The BACKUP feature is only available to enterprise users. For non-enterprise backups, see cockroach dump.

CockroachDB's BACKUP statement allows you to create full or incremental backups of your cluster's schema and data that are consistent as of a given timestamp. Backups can be with or without revision history.

Because CockroachDB is designed with high fault tolerance, these backups are designed primarily for disaster recovery (i.e., if your cluster loses a majority of its nodes) through RESTORE. Isolated issues (such as small-scale node outages) do not require any intervention.

Functional details

Backup targets

You can backup entire tables (which automatically includes their indexes) or views. Backing up a database simply backs up all of its tables and views.

Note:

BACKUP only offers table-level granularity; it does not support backing up subsets of a table.

Object dependencies

Dependent objects must be backed up at the same time as the objects they depend on.

Object Depends On
Table with foreign key constraints The table it REFERENCES; however, this dependency can be removed during the restore.
Table with a sequence The sequence it uses; however, this dependency can be removed during the restore.
Views The tables used in the view's SELECT statement.
Interleaved tables The parent table in the interleaved hierarchy.

Users and privileges

The system.users table stores your users and their passwords. To restore your users, you must first backup the system.users table, and then use this procedure.

Restored tables inherit privilege grants from the target database; they do not preserve privilege grants from the backed up table because the restoring cluster may have different users.

Table-level privileges must be granted to users after the restore is complete.

Backup types

CockroachDB offers two types of backups: full and incremental.

Full backups

Full backups contain an unreplicated copy of your data and can always be used to restore your cluster. These files are roughly the size of your data and require greater resources to produce than incremental backups. You can take full backups as of a given timestamp and (optionally) include the available revision history.

Incremental backups

Incremental backups are smaller and faster to produce than full backups because they contain only the data that has changed since a base set of backups you specify (which must include one full backup, and can include many incremental backups). You can take incremental backups either as of a given timestamp or with full revision history.

Note the following restriction: Incremental backups can only be created within the garbage collection period of the base backup's most recent timestamp. This is because incremental backups are created by finding which data has been created or modified since the most recent timestamp in the base backup––that timestamp data, though, is deleted by the garbage collection process.

You can configure garbage collection periods using the ttlseconds replication zone setting.

Backups with revision history

Warning:

This is a beta feature. It is currently undergoing continued testing. Please file a Github issue with us if you identify a bug.

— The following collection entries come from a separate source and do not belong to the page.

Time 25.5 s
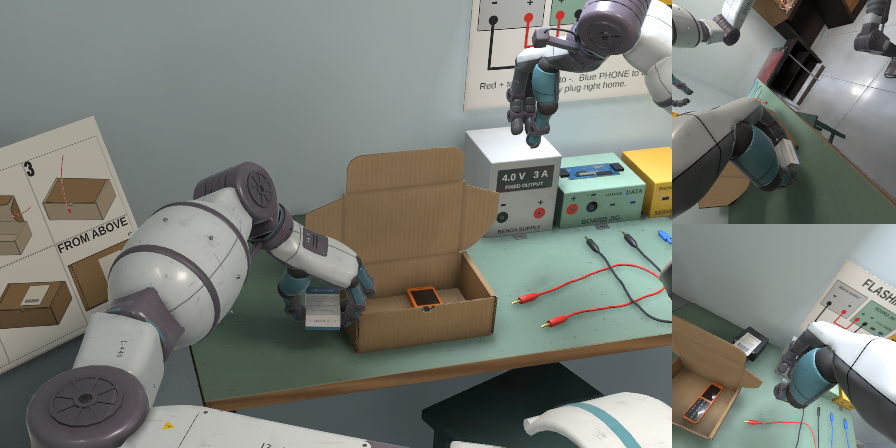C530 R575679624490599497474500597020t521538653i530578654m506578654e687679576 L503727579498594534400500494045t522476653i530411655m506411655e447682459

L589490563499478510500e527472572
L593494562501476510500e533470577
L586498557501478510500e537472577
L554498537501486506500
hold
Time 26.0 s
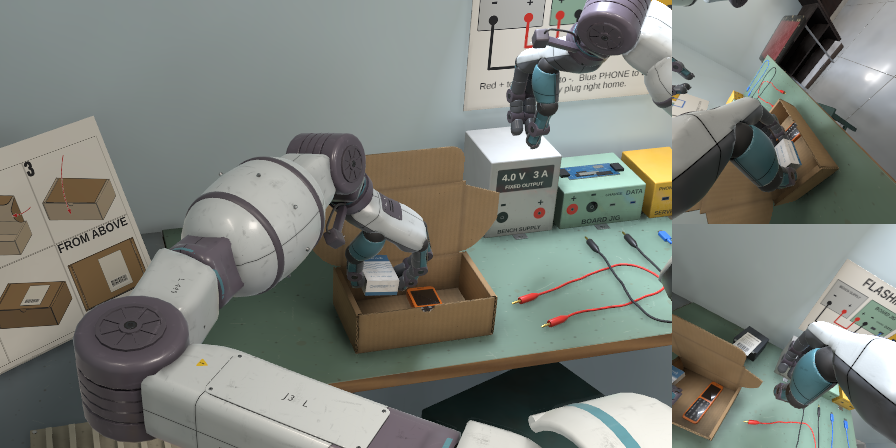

You can create full or incremental backups with revision history:

  • Taking full backups with revision history allows you to back up every change made within the garbage collection period leading up to and including the given timestamp.
  • Taking incremental backups with revision history allows you to back up every change made since the last backup and within the garbage collection period leading up to and including the given timestamp. You can take incremental backups with revision history even when your previous full or incremental backups were taken without revision history.

You can configure garbage collection periods using the ttlseconds replication zone setting. Taking backups with revision history allows for point-in-time restores within the revision history.

Performance

The BACKUP process minimizes its impact to the cluster's performance by distributing work to all nodes. Each node backs up only a specific subset of the data it stores (those for which it serves writes; more details about this architectural concept forthcoming), with no two nodes backing up the same data.

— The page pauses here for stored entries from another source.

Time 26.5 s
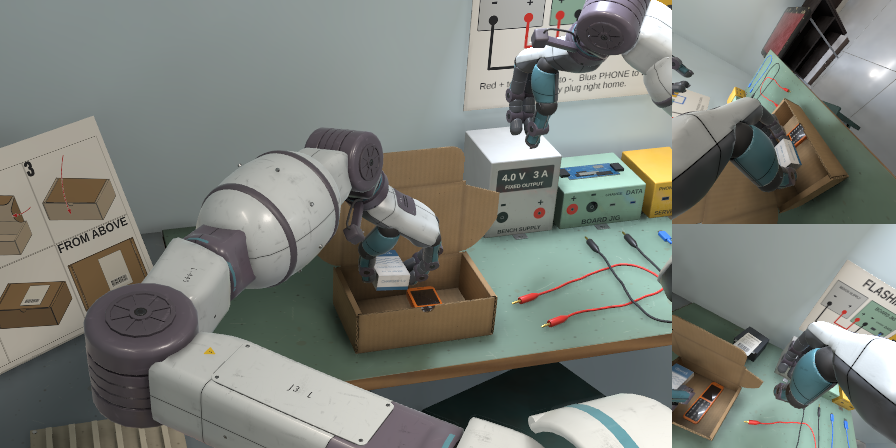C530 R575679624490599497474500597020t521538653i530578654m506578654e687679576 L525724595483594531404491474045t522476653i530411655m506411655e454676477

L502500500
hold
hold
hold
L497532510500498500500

For best performance, we also recommend always starting backups with a specific timestamp at least 10 seconds in the past. For example:

> BACKUP...AS OF SYSTEM TIME '-10s';

This improves performance by decreasing the likelihood that the BACKUP will be retried because it contends with other statements/transactions. However, because AS OF SYSTEM TIME returns historical data, your reads might be stale.

Automating backups

We recommend automating daily backups of your cluster.

To automate backups, you must have a client send the BACKUP statement to the cluster.

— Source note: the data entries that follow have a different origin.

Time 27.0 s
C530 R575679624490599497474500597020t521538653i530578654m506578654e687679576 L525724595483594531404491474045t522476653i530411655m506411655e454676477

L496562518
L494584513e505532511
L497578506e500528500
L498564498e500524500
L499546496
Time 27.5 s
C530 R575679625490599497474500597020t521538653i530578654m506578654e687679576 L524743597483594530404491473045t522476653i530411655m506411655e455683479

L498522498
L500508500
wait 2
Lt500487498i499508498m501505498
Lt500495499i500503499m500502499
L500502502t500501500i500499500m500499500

Once the backup is complete, your client will receive a BACKUP response.

Viewing and controlling backups jobs

After CockroachDB successfully initiates a backup, it registers the backup as a job, which you can view with SHOW JOBS.

After the backup has been initiated, you can control it with PAUSE JOB, RESUME JOB, and CANCEL JOB.

Note:

If initiated correctly, the statement returns when the backup is finished or if it encounters an error. In some cases, the backup can continue after an error has been returned (the error message will tell you that the backup has resumed in background).

Synopsis

BACKUP TABLE table_pattern , DATABASE name , TO string_or_placeholder AS OF SYSTEM TIME timestamp INCREMENTAL FROM full_backup_location , incremental_backup_location WITH kv_option_list
Note:

The BACKUP statement cannot be used within a transaction.

Required privileges

Only members of the admin role can run BACKUP. By default, the root user belongs to the admin role.

Parameters

Parameter Description
table_pattern The table or view you want to back up.
name The name of the database you want to back up (i.e., create backups of all tables and views in the database).
destination The URL where you want to store the backup.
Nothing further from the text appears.